Opening a restaurant at a private property owners’ club is an entirely different experience than opening a restaurant on upper King Street, where chef Mike Lata last launched a new project. At The Kiawah Island Club, he had a built-in audience, a view of the Atlantic Ocean and the ability to develop ideas gradually without “risk of criticism from the paper or anyone else for that matter.”
But there are also overlaps between Lata’s downtown restaurants and newly opened The B-Liner, which has reportedly been an instant hit with club members.

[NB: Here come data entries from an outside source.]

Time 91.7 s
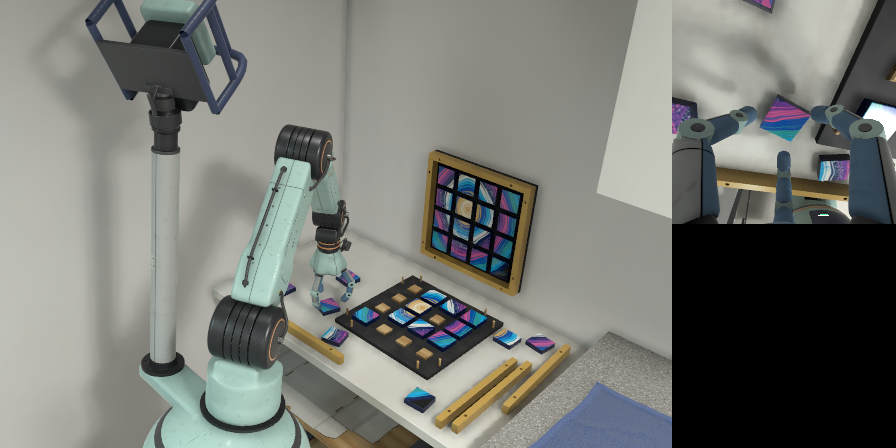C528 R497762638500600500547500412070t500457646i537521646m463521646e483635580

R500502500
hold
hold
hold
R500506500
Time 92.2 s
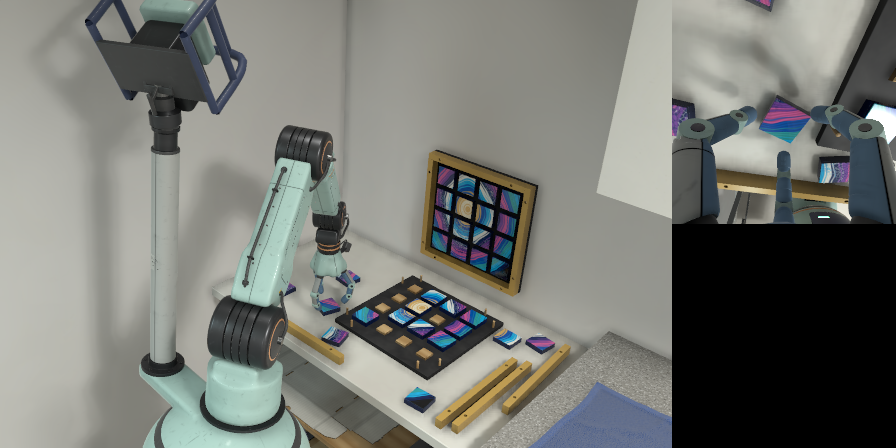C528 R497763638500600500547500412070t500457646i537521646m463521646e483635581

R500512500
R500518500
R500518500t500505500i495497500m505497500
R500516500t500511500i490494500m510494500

Just as at FIG and The Ordinary, the menu emphasizes locally sourced seafood and produce, with ceviche, pickled shrimp and carrot hummus taking the place of the expected meat and potatoes. The restaurant’s overt alignment with the local food movement is “something that is not often seen at clubs,” Kiawah Partners partner Chris Randolph is quoted as saying in a statement.
“It’s fun to expose people to local food,” Lata says, allowing that the region’s farmers and fishermen, as well as the water and land they work, stand to benefit if “people who have political influence” have more opportunities to experience their harvests. A lengthy preview of the restaurant in Kiawah Island Real Estate’s magazine featured fisherman Mark Marhefka, shrimper Cindy Tarvin and Barrier Island Oyster Co., along with Lata.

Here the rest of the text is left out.